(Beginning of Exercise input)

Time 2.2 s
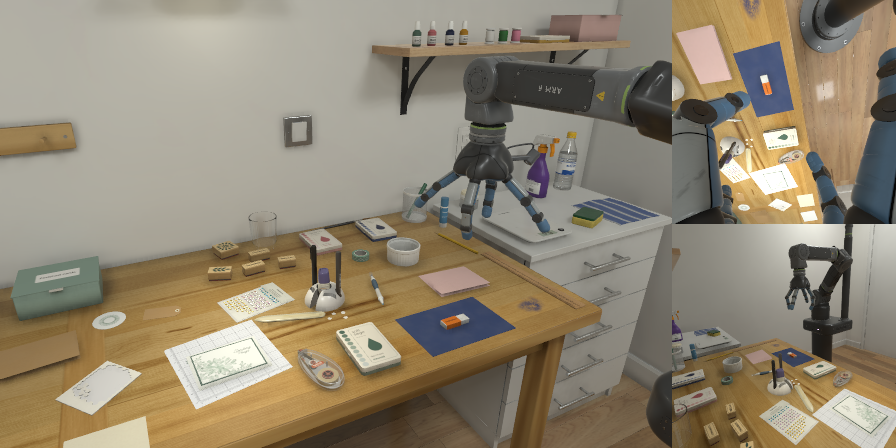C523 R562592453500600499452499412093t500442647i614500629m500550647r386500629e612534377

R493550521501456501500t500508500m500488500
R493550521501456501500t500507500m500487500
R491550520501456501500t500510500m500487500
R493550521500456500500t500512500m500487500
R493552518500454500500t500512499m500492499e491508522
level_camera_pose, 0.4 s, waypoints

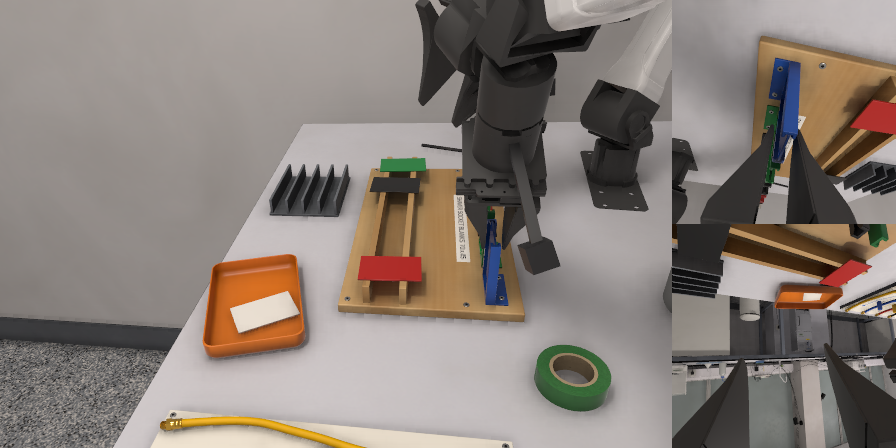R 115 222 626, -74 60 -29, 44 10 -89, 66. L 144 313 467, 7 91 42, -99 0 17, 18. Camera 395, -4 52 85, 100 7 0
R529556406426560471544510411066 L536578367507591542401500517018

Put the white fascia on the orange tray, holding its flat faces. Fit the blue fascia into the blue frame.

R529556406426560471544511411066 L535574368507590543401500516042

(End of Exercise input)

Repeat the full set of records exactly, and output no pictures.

Time 2.2 s
C523 R562592453500600499452499412093t500442647i614500629m500550647r386500629e612534377

R493550521501456501500t500508500m500488500
R493550521501456501500t500507500m500487500
R491550520501456501500t500510500m500487500
R493550521500456500500t500512500m500487500
R493552518500454500500t500512499m500492499e491508522
level_camera_pose, 0.4 s, waypoints

R 115 222 626, -74 60 -29, 44 10 -89, 66. L 144 313 467, 7 91 42, -99 0 17, 18. Camera 395, -4 52 85, 100 7 0
R529556406426560471544510411066 L536578367507591542401500517018

Put the white fascia on the orange tray, holding its flat faces. Fit the blue fascia into the blue frame.

R529556406426560471544511411066 L535574368507590543401500516042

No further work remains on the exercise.